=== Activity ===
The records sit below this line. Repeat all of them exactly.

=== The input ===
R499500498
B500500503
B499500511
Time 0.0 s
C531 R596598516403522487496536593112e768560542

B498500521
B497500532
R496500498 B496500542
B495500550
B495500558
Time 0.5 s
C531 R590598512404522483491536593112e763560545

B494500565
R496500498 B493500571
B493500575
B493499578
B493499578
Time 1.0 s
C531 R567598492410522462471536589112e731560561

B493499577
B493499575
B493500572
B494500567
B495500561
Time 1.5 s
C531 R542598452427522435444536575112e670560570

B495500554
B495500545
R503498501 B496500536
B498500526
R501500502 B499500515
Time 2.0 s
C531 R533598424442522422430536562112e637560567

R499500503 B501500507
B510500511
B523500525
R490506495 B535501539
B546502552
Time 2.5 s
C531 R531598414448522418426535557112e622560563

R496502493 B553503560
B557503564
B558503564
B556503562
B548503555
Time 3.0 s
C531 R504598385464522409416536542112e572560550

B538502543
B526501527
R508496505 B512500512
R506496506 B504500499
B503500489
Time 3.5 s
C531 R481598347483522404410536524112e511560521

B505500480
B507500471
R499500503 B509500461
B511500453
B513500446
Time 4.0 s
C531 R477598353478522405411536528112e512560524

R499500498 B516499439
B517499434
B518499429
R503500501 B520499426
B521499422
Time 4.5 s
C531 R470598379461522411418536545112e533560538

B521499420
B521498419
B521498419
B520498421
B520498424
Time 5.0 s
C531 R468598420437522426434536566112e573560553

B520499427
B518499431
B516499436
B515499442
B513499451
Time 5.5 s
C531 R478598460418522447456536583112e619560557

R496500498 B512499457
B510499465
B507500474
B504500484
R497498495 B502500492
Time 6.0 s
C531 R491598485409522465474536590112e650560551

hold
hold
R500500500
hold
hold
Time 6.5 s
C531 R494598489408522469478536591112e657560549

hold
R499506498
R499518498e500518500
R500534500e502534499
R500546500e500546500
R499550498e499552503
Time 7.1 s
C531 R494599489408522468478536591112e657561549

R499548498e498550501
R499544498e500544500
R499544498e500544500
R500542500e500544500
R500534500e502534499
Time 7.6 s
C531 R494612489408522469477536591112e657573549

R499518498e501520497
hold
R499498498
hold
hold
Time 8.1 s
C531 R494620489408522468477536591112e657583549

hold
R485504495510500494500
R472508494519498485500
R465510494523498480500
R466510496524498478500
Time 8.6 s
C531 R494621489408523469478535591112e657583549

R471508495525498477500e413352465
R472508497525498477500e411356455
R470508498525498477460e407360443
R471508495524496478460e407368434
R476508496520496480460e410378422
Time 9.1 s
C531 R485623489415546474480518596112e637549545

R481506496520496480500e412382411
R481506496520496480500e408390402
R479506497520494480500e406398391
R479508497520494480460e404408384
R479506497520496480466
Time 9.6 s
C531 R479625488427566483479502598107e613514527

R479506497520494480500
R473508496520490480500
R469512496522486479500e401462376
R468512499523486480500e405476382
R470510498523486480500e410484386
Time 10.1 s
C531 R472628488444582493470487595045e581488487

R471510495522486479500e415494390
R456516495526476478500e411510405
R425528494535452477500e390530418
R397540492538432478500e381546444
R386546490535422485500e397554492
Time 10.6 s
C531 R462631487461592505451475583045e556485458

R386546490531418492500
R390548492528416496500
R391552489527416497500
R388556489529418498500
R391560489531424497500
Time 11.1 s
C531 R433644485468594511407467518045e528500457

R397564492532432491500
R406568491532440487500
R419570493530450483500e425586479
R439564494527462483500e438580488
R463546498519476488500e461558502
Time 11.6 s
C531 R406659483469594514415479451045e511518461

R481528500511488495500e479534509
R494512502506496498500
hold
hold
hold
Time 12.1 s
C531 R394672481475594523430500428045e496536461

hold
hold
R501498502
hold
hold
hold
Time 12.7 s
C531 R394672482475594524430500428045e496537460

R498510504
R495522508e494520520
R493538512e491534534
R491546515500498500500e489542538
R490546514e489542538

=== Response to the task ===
R499500498
B500500503
B499500511
Time 0.0 s
C531 R596598516403522487496536593112e768560542

B498500521
B497500532
R496500498 B496500542
B495500550
B495500558
Time 0.5 s
C531 R590598512404522483491536593112e763560545

B494500565
R496500498 B493500571
B493500575
B493499578
B493499578
Time 1.0 s
C531 R567598492410522462471536589112e731560561

B493499577
B493499575
B493500572
B494500567
B495500561
Time 1.5 s
C531 R542598452427522435444536575112e670560570

B495500554
B495500545
R503498501 B496500536
B498500526
R501500502 B499500515
Time 2.0 s
C531 R533598424442522422430536562112e637560567

R499500503 B501500507
B510500511
B523500525
R490506495 B535501539
B546502552
Time 2.5 s
C531 R531598414448522418426535557112e622560563

R496502493 B553503560
B557503564
B558503564
B556503562
B548503555
Time 3.0 s
C531 R504598385464522409416536542112e572560550

B538502543
B526501527
R508496505 B512500512
R506496506 B504500499
B503500489
Time 3.5 s
C531 R481598347483522404410536524112e511560521

B505500480
B507500471
R499500503 B509500461
B511500453
B513500446
Time 4.0 s
C531 R477598353478522405411536528112e512560524

R499500498 B516499439
B517499434
B518499429
R503500501 B520499426
B521499422
Time 4.5 s
C531 R470598379461522411418536545112e533560538

B521499420
B521498419
B521498419
B520498421
B520498424
Time 5.0 s
C531 R468598420437522426434536566112e573560553

B520499427
B518499431
B516499436
B515499442
B513499451
Time 5.5 s
C531 R478598460418522447456536583112e619560557

R496500498 B512499457
B510499465
B507500474
B504500484
R497498495 B502500492
Time 6.0 s
C531 R491598485409522465474536590112e650560551

hold
hold
R500500500
hold
hold
Time 6.5 s
C531 R494598489408522469478536591112e657560549

hold
R499506498
R499518498e500518500
R500534500e502534499
R500546500e500546500
R499550498e499552503
Time 7.1 s
C531 R494599489408522468478536591112e657561549

R499548498e498550501
R499544498e500544500
R499544498e500544500
R500542500e500544500
R500534500e502534499
Time 7.6 s
C531 R494612489408522469477536591112e657573549

R499518498e501520497
hold
R499498498
hold
hold
Time 8.1 s
C531 R494620489408522468477536591112e657583549

hold
R485504495510500494500
R472508494519498485500
R465510494523498480500
R466510496524498478500
Time 8.6 s
C531 R494621489408523469478535591112e657583549

R471508495525498477500e413352465
R472508497525498477500e411356455
R470508498525498477460e407360443
R471508495524496478460e407368434
R476508496520496480460e410378422
Time 9.1 s
C531 R485623489415546474480518596112e637549545

R481506496520496480500e412382411
R481506496520496480500e408390402
R479506497520494480500e406398391
R479508497520494480460e404408384
R479506497520496480466
Time 9.6 s
C531 R479625488427566483479502598107e613514527

R479506497520494480500
R473508496520490480500
R469512496522486479500e401462376
R468512499523486480500e405476382
R470510498523486480500e410484386
Time 10.1 s
C531 R472628488444582493470487595045e581488487

R471510495522486479500e415494390
R456516495526476478500e411510405
R425528494535452477500e390530418
R397540492538432478500e381546444
R386546490535422485500e397554492
Time 10.6 s
C531 R462631487461592505451475583045e556485458

R386546490531418492500
R390548492528416496500
R391552489527416497500
R388556489529418498500
R391560489531424497500
Time 11.1 s
C531 R433644485468594511407467518045e528500457

R397564492532432491500
R406568491532440487500
R419570493530450483500e425586479
R439564494527462483500e438580488
R463546498519476488500e461558502
Time 11.6 s
C531 R406659483469594514415479451045e511518461

R481528500511488495500e479534509
R494512502506496498500
hold
hold
hold
Time 12.1 s
C531 R394672481475594523430500428045e496536461

hold
hold
R501498502
hold
hold
hold
Time 12.7 s
C531 R394672482475594524430500428045e496537460

R498510504
R495522508e494520520
R493538512e491534534
R491546515500498500500e489542538
R490546514e489542538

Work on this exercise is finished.